Six heart health supplements people commonly take don’t help lower “bad” cholesterol or improve cardiovascular health, according to a study published Sunday, but statins do.
Some believe that common dietary supplements – fish oil, garlic, cinnamon, turmeric, plant sterols and red yeast rice – will lower “bad” cholesterol. “Bad” cholesterol, known in the medical community as low-density lipoprotein or LDL, can cause fatty deposits to form in the arteries. Fatty deposits can block the flow of oxygen and blood that the heart needs to function, and the blockage can lead to a heart attack or stroke.
For this study, presented at the American Heart Association’s Scientific Sessions 2022 and simultaneously published in the Journal of the American College of Cardiology, researchers compared the effect of these particular supplements to the effect of a low dose of a statin -cholesterol. lowering the medication or a placebo, which does nothing.
Researchers conducted this comparison in a randomized, single-blind clinical trial involving 190 adults with no history of cardiovascular disease. The study participants were between the ages of 40 and 75, and different groups received a low-dose statin called rosuvastatin, a placebo, fish oil, cinnamon, garlic, turmeric, plant sterols, or red yeast rice for 28 days.
The statin had the greatest effect and significantly lowered LDL compared to supplements and placebo.
The average reduction in LDL after 28 days with the statin was almost 40%. Statins also had an additional benefit in total cholesterol, which fell by an average of 24%, and in blood triglycerides, which fell by 19%.
People who took the supplements did not see a significant decrease in LDL cholesterol, total cholesterol, or blood triglycerides, and their results were similar to people who took a placebo. Although there were similar adverse events in all groups, there was a higher number of problems among those taking plant sterols or red yeast rice.
“We designed this study because many of us have had the same experience of trying to recommend evidence-based therapies that reduce cardiovascular risk to patients and then ‘no thanks, I’ll try this supplement,'” said the researcher. -by Dr. Karol Watson, professor of medicine/cardiology and co-director of UCLA’s preventive cardiology program. “We wanted to design a very rigorous, randomized, controlled study to prove what we already knew and show it rigorously.”
Dr. Steven Nissen, a cardiologist and researcher at the Cleveland Clinic and co-author of the study, said patients are often unaware that dietary supplements are not tested in clinical trials. He calls these supplements “the snake oil of the 21st century.”

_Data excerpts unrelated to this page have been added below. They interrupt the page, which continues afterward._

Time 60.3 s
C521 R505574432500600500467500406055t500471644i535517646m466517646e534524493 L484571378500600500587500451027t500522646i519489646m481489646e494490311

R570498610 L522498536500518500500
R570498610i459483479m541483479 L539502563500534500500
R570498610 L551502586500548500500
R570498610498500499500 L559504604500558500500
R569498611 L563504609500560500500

In the United States, the Dietary Supplement and Health Education Act of 1994 significantly limited the US Food and Drug Administration’s ability to regulate supplements. Unlike pharmaceutical products that must be proven safe and effective before a company can market them, the FDA does not have to approve dietary supplements before they can be sold. Once they are on the market and proven to be unsafe, they can be regulated by the FDA.
“Patients think they’ve been tested and they’re as effective as statins and they can keep them because they’re natural, but natural doesn’t mean safe and doesn’t mean they’re effective,” Nissen said.
The study was funded by an unrestricted grant from AstraZeneca, which makes rosuvastatin. The company had no input into the methodology, data analysis, and discussion of the clinical implications, according to the study.
Dr. James Cireddu, an invasive cardiologist and director of the University Hospitals Harrington Heart & Vascular Institute at University Hospitals Bedford Medical Center, said the work will be helpful.
“They did a nice job collecting the data and analyzing the results,” said Cireddu, who did not work on the study. “It will probably resonate with patients. I get asked about supplements all the time. I think this does a nice job of providing evidence.’
Dr. Amit Khera, chair of the AHA Scientific Sessions programming committee, did not work on the research, but said he believed the research was important to include in this year’s presentations.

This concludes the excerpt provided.